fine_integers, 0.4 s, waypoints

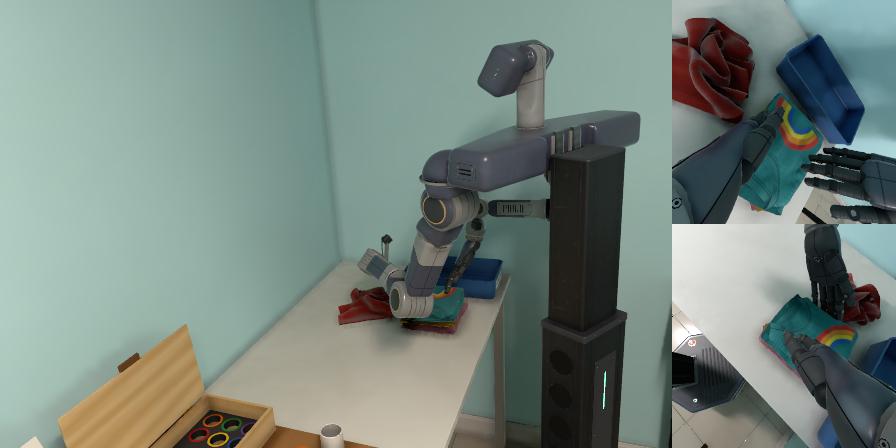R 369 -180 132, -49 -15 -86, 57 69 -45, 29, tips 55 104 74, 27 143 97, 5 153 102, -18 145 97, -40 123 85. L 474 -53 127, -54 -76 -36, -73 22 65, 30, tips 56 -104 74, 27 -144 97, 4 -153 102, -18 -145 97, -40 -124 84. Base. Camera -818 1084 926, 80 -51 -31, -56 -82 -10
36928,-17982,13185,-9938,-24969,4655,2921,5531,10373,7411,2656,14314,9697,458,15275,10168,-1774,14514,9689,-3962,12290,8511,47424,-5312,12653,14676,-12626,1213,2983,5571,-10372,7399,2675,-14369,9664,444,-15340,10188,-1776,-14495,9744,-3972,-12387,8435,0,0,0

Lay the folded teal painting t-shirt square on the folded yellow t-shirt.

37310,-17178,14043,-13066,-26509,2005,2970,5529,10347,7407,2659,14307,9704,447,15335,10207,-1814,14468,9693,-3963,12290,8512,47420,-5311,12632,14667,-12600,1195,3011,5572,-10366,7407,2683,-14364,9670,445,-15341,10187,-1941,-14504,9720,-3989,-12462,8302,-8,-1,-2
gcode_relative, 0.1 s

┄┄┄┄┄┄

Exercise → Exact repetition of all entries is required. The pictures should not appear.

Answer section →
fine_integers, 0.4 s, waypoints

R 369 -180 132, -49 -15 -86, 57 69 -45, 29, tips 55 104 74, 27 143 97, 5 153 102, -18 145 97, -40 123 85. L 474 -53 127, -54 -76 -36, -73 22 65, 30, tips 56 -104 74, 27 -144 97, 4 -153 102, -18 -145 97, -40 -124 84. Base. Camera -818 1084 926, 80 -51 -31, -56 -82 -10
36928,-17982,13185,-9938,-24969,4655,2921,5531,10373,7411,2656,14314,9697,458,15275,10168,-1774,14514,9689,-3962,12290,8511,47424,-5312,12653,14676,-12626,1213,2983,5571,-10372,7399,2675,-14369,9664,444,-15340,10188,-1776,-14495,9744,-3972,-12387,8435,0,0,0

Lay the folded teal painting t-shirt square on the folded yellow t-shirt.

37310,-17178,14043,-13066,-26509,2005,2970,5529,10347,7407,2659,14307,9704,447,15335,10207,-1814,14468,9693,-3963,12290,8512,47420,-5311,12632,14667,-12600,1195,3011,5572,-10366,7407,2683,-14364,9670,445,-15341,10187,-1941,-14504,9720,-3989,-12462,8302,-8,-1,-2
gcode_relative, 0.1 s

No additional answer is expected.